CNJ analisa hoje Zveiter, nepotismo e recesso em todo o Judiciário
O Conselho Nacional de Justiça irá apreciar hoje, a partir das 9h, as cinco reclamações disciplinares que solicitam o afastamento de Luiz Zveiter da presidência do Superior Tribunal de Justiça Desportiva (STJD), ligado à Confederação Brasileira de Futebol.
Os autores das reclamações entendem que Zveiter não poderia acumular a presidência do STJD com o cargo de desembargador de Justiça do Rio de Janeiro. A fundamentação jurídica está baseada no fato de que a Constituição proíbe o acúmulo da função de membro do STJD com a de magistrado. Em sua defesa, Luiz Zveiter disse que não há irregularidade nenhuma em sua situação e pede a improcedência das reclamações.
Os processos foram distribuídos ao ministro Antônio de Pádua Ribeiro, corregedor nacional de Justiça, que está analisando os feitos. Se o CNJ decidir pela proibição das citadas funções, os magistrados nos Tribunais Desportivos terão de deixar seus cargos.
Nepotismo - O Colégio Permanente de Presidentes dos Tribunais de Justiça solicitou ao Conselho Nacional de Justiça (CNJ) alguns esclarecimentos sobre a redação da Resolução nº 7, que proíbe o nepotismo do Judiciário. Segundo o colégio, as ponderações servem para evitar dúvidas de interpretação ou até mesmo questionamentos judiciais. O pleito dos magistrados será apreciado na sessão plenária do CNJ na terça-feira (29).

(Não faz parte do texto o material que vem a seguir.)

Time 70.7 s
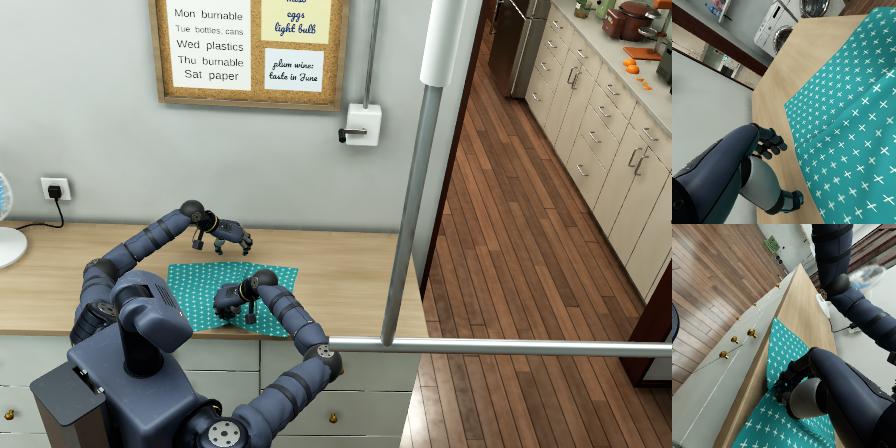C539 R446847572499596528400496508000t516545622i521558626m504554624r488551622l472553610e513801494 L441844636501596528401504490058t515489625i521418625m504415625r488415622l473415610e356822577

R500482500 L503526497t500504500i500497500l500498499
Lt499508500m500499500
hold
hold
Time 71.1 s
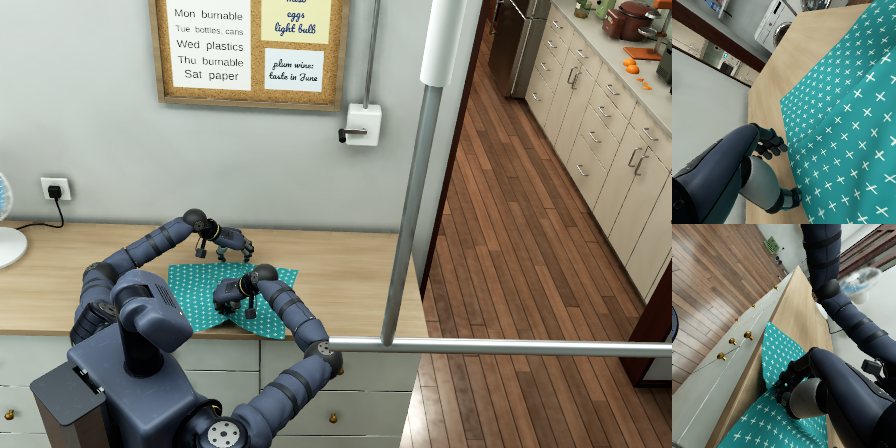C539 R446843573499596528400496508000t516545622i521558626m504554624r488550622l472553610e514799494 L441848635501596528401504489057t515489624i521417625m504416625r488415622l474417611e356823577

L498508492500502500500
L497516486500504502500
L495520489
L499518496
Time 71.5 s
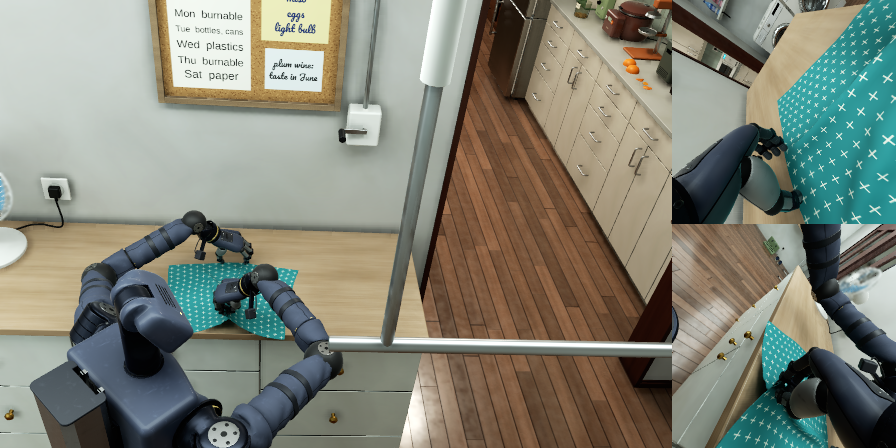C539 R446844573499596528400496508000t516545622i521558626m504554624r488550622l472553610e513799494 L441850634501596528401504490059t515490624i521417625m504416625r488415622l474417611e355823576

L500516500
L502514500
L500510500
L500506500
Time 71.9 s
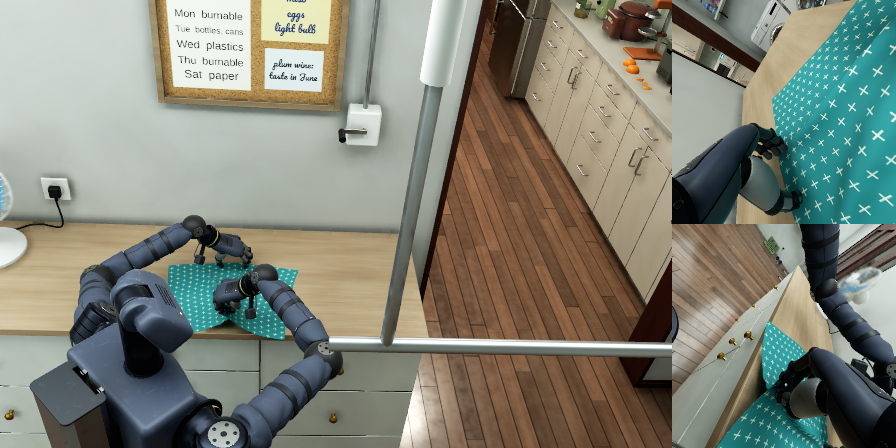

Entre os pontos da redação da nova norma questionados pelos presidentes dos tribunais de Justiça, está a indicação dos graus de parentesco, que segundo eles está em desacordo com o atual Código Civil.
Outro item que teve sua revisão requerida é o parágrafo 1º do artigo 2º da resolução. De acordo com o colégio, as três condições estabelecidas ali não devem ser consideradas em conjunto, mas, sim, isoladamente. Ainda segundo os magistrados, caso mantida a redação, os servidores de carreira, admitidos por concurso público, não poderiam ser nomeados para cargos de assessor ou de direção nos tribunais.
O colégio pede ainda a alteração na redação do parágrafo 2º do mesmo artigo, com a indicação da norma legal que o inspirou. Isso para permitir sua aplicação fiel ao contexto em que se inseriu.
Outra sugestão vem do Tribunal de Justiça de Mato Grosso do Sul (TJ/MS). Segundo o TJ/MS, a resolução, da forma como está, não contemplou expressamente a figura do empregado público regido pela CLT e contratado por meio de concurso público por tempo indeterminado, função viabilizada no Judiciário sul-mato-grossense pela Lei Estadual nº 1974/99. Assim, pede a inclusão na norma da nomeação ou designação dos empregados nestas condições. Constam ainda na pauta do dia 29 outros três pedidos para revisão da Resolução nº 7.
Os pedidos de esclarecimentos quanto aos atos do Conselho estão previstos no regimento interno do órgão. O artigo 21 estabelece que "ocorrendo obscuridade, contradição ou omissão na decisão, poderá o interessado, no prazo de cinco dias, por simples petição, requerer que sejam prestados esclarecimentos". O pedido, contudo, não tem efeito suspensivo, de modo que o prazo de 90 dias para que os tribunais cumpram a norma corre normalmente.
Recesso - O recesso forense será discutido na próxima sessão plenária do Conselho Nacional de Justiça (CNJ). Na terça-feira (29), o plenário apreciará os pedidos da OAB do Paraná e do Sindicato dos Advogados do Rio de Janeiro para uniformizar a suspensão de prazos processuais nos tribunais do Poder Judiciário da União e dos Estados no período de Natal e de Ano Novo. A Emenda Constitucional 45, da Reforma do Judiciário, extinguiu as férias coletivas dos tribunais.
Contudo, isso não atinge os feriados forenses ou recessos, nos quais os prazos ficam suspensos. Lei 5.010/66 determina o funcionamento do Poder Judiciário da União exclusivamente em regime de plantão, no período compreendido entre os dias 20 de dezembro e 6 de janeiro.
Os pleitos da OAB paranaense e do sindicato carioca pretendem estender esse sistema para a Justiça estadual, sob o argumento de conferir uniformidade administrativa em todo o Judiciário e garantir o recesso aos advogados nesse período.